Reporting on CephFS being ready to use with Dovecot

Thu Aug 18 03:12:15 UTC 2016

Hello Daniel,

Firstly, I've been using dovecot since the very early days and Ceph for
nearly 3 years and am quite happy and quite familiar with both.
However I currently have no plans to change from a DRBD cluster pair setup
for mailbox servers to anything based on Ceph, mostly for performance and
cost reasons.

I'm definitely not trying to rain on your parade, but I do have few points
and issues, see in-line below.

On Wed, 17 Aug 2016 17:29:29 -0300 Daniel van Ham Colchete wrote:

> I would like to report that from version 10.2.3 on (next release), Ceph FS
> is working really well with Dovecot systems.
> 
> For those that don't know, Ceph is a "distributed object store and file
> system designed to provide excellent performance, reliability and
> scalability.". We have used it here since 2013 very successfully, but never
> with our Dovecot setup. For more information go on http://ceph.com/.
> 
> Since Ceph Jewel (the current version), Ceph FS is considered production
> ready by their team. With Ceph FS you have a cache-coherent POSIX-compliant
> [1] clustered file system, without most of the NFS shortcomings.
> 
> Ceph have very nice features like online upgrades, online maintenance,
> constant deep scrubbing of replicated data, cache tiering (HD -> SSD ->
> etc), erasure coding (clustered RAID6 for really old email - I'm not
> using), etc. Ceph is very complex to operate but very flexible and robust.
> 
For the record, the "deep scrubbing" is neither constant (by default once
a week) and with the current "filestore" storage backend finding out which
is the good replica in case of a scrub error is left as an exercise for the
operator. 
Something that is going to be addressed by "Bluestore", which is going to
be stable in about 2 releases from now.

Also (AFAIK) cache tiering (which is quite nice) doesn't offer more than 2
layers (so SSD pool in front of HDD pool) at this point in time.
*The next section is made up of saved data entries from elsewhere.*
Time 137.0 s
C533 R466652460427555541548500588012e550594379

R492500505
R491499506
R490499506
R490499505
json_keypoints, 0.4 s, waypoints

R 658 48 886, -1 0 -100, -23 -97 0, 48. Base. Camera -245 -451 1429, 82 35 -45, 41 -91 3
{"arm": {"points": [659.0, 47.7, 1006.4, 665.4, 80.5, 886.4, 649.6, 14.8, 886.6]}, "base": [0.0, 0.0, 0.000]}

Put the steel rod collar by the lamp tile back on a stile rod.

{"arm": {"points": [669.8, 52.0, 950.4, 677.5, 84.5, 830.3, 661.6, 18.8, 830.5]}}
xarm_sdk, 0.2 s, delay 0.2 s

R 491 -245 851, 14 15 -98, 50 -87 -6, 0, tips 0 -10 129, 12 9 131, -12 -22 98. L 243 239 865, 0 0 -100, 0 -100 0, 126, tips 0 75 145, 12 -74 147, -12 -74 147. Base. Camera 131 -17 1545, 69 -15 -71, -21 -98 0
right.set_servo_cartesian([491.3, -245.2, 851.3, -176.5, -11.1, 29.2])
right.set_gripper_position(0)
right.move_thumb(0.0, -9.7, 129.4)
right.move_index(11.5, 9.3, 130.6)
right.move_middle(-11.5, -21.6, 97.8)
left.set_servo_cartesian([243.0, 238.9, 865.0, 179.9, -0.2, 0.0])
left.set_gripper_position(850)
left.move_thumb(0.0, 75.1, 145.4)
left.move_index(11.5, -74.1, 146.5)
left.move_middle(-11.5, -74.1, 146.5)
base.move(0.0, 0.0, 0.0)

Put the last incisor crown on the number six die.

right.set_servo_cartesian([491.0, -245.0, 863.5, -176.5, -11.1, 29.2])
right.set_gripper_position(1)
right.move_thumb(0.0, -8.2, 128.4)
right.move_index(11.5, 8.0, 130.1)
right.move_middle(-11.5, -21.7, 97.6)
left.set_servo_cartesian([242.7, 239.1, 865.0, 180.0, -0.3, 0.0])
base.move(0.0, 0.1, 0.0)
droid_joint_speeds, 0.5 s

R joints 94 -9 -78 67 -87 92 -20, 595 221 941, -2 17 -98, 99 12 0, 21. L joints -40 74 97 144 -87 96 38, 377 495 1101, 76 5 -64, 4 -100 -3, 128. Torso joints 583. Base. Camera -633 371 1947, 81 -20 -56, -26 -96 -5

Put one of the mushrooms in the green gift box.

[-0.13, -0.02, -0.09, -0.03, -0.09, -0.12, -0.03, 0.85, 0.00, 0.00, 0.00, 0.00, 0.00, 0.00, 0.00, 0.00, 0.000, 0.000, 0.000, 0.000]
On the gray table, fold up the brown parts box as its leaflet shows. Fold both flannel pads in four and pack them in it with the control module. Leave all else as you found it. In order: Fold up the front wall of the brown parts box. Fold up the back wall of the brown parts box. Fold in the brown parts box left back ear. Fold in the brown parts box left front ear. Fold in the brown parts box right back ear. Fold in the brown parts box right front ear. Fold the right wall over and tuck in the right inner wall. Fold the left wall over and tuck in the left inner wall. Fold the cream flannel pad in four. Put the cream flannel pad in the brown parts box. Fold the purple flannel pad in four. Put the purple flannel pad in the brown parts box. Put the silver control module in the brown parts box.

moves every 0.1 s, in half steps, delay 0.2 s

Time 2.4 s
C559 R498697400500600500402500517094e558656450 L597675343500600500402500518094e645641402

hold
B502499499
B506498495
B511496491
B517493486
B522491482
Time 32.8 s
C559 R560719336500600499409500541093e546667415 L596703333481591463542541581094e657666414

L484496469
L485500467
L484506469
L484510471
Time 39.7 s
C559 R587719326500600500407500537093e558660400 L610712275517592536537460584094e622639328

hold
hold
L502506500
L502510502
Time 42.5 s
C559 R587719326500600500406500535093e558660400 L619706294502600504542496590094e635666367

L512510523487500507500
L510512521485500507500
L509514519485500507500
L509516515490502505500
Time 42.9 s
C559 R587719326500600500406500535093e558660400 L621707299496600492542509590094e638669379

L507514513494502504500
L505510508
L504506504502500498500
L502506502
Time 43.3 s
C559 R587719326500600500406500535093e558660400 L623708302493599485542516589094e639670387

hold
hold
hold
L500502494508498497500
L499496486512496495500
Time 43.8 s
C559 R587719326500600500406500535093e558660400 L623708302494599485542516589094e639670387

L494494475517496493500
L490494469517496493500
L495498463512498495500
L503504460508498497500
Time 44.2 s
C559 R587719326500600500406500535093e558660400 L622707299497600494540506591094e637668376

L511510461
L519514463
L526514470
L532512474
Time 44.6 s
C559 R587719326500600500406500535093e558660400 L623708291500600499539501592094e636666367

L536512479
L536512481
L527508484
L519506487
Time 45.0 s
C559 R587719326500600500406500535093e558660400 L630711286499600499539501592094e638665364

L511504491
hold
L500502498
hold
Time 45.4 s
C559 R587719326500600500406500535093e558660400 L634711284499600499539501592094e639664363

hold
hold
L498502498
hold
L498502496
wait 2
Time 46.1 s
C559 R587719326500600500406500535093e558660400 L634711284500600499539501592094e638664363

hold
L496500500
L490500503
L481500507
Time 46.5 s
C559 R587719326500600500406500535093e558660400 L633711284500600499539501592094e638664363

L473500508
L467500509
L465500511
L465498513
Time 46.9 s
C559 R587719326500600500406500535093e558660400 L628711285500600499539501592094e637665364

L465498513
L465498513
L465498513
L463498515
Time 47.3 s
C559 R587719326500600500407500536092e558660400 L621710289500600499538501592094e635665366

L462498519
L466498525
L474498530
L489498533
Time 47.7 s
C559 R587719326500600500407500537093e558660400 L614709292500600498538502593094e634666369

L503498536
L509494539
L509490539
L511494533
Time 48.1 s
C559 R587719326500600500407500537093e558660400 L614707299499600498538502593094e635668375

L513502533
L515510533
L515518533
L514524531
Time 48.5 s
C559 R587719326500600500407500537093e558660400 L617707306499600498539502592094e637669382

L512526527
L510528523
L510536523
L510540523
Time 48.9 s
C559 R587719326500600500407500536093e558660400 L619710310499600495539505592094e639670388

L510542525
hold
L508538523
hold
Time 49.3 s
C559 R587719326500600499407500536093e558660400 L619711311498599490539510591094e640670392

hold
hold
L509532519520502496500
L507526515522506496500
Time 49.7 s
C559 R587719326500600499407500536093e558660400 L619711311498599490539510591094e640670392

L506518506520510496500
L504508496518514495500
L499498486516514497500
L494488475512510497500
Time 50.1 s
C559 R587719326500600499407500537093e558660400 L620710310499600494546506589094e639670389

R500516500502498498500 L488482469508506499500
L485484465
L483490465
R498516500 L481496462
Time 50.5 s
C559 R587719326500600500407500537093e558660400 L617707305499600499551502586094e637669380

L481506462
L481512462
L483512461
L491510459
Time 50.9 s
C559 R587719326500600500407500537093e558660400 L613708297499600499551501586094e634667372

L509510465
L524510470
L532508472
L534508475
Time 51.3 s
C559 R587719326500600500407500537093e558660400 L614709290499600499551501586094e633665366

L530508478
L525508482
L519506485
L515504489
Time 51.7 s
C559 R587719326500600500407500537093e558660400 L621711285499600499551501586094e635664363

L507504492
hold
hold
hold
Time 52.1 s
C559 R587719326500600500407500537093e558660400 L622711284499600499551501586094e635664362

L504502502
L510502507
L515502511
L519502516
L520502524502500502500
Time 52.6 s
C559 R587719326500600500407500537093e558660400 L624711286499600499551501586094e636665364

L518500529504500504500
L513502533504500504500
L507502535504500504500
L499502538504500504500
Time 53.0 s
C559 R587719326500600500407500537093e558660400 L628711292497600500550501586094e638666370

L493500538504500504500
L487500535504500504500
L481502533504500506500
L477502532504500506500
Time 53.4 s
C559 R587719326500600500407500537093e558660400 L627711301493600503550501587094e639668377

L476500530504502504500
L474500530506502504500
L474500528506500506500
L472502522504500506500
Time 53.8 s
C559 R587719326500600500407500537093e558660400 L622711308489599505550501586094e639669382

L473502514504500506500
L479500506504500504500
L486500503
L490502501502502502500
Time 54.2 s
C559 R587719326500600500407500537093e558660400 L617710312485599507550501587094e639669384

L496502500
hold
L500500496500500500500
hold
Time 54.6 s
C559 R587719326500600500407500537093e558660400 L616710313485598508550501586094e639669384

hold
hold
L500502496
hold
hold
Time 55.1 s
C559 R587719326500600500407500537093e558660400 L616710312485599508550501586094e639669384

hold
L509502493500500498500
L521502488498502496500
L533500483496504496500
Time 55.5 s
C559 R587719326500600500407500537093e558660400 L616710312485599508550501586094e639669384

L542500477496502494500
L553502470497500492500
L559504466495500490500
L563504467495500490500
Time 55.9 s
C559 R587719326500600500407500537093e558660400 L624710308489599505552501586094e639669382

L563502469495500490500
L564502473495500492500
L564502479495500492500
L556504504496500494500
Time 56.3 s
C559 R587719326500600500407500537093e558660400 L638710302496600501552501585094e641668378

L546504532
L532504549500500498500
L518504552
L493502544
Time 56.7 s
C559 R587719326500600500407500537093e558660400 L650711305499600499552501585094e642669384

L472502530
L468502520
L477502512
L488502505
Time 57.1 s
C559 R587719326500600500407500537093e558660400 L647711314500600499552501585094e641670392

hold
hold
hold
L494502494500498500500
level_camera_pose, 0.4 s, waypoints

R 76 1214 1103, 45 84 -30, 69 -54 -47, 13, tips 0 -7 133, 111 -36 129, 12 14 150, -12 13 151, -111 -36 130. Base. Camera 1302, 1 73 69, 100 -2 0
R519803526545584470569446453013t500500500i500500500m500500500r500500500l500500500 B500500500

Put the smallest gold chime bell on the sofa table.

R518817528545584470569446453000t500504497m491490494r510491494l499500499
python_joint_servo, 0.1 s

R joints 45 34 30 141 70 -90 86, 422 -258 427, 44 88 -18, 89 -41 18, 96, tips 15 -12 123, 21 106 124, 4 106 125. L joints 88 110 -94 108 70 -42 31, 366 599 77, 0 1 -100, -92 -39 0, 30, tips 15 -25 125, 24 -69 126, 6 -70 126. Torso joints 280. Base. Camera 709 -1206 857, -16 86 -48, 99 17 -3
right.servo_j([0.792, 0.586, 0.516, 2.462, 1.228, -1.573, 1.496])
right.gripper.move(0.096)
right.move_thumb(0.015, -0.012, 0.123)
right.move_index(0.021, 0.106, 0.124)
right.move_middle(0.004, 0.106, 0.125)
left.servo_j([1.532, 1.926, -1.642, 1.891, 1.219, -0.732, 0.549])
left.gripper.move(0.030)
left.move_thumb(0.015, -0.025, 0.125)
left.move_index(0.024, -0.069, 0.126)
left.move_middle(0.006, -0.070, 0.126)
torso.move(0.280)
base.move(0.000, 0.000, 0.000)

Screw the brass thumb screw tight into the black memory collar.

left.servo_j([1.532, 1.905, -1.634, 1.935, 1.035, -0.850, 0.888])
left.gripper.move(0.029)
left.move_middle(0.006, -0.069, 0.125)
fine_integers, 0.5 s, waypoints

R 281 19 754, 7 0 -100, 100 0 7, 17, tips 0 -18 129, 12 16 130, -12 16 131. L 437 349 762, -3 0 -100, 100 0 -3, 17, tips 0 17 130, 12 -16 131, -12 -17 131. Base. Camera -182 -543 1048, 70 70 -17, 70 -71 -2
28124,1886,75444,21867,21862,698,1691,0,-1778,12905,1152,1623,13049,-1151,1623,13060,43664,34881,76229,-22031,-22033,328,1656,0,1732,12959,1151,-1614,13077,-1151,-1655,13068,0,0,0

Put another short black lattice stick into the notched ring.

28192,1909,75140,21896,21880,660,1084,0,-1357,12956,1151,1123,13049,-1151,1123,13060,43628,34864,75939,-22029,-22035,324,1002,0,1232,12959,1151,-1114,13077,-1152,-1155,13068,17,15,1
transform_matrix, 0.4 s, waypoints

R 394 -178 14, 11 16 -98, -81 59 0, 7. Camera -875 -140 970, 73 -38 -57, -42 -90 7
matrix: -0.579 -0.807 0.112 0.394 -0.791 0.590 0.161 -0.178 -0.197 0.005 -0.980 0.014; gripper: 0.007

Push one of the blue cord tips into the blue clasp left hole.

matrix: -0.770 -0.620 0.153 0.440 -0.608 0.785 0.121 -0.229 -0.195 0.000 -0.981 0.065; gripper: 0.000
> This year we moved our Dovecot servers to a Ceph based system, found one
> bug there (http://tracker.ceph.com/issues/15920) when Dovecot's LMTP was
> delivery an email, and the fix is about to be released on version 10.2.3. I
> have been using a fix-build here for a couple of months without issue. So,
> now I'm glad to share with you guys that it works really well!
> 
> My setup involves two clusters, each with about 30k-40k users. 
Two separate Ceph clusters?
If so, why? A larger, shared Ceph cluster would give you more peak
performance and more flexibility with your frontends.

>Each cluster
> will have two HD storages (with 6TB HDs), two SSD storages (with Intel
> 480GB SSDs) and two frontends. In a few months will add a third server of
> each type. Clusters work better with 3's.
> 
Ceph tends to perform better with smaller and more storage devices, but of
course that conflicts with keeping things dense and cost down.
There are 2 things in that paragraph which set of alarms here:

1. 480GB Intel SSDs sound like DC S3510, which have an endurance of 0.3
DWPD (over 5 years), 150GB per day. Given that Ceph needs a journal,
that's 75GB/day. 
Now this might be fine if you have many of them and/or not much write
activity. But I'd religiously monitor the wearout levels of these SSDs.
On a mailbox cluster with similar user numbers to yours I see about
80GB/day write activity.

2. Since you're using 2x replication, with a dual node cluster and plain
HDDs, you're running the equivalent to a RAID5 when it comes to
reliability and fault tolerance.  Danger, Will Robinson. 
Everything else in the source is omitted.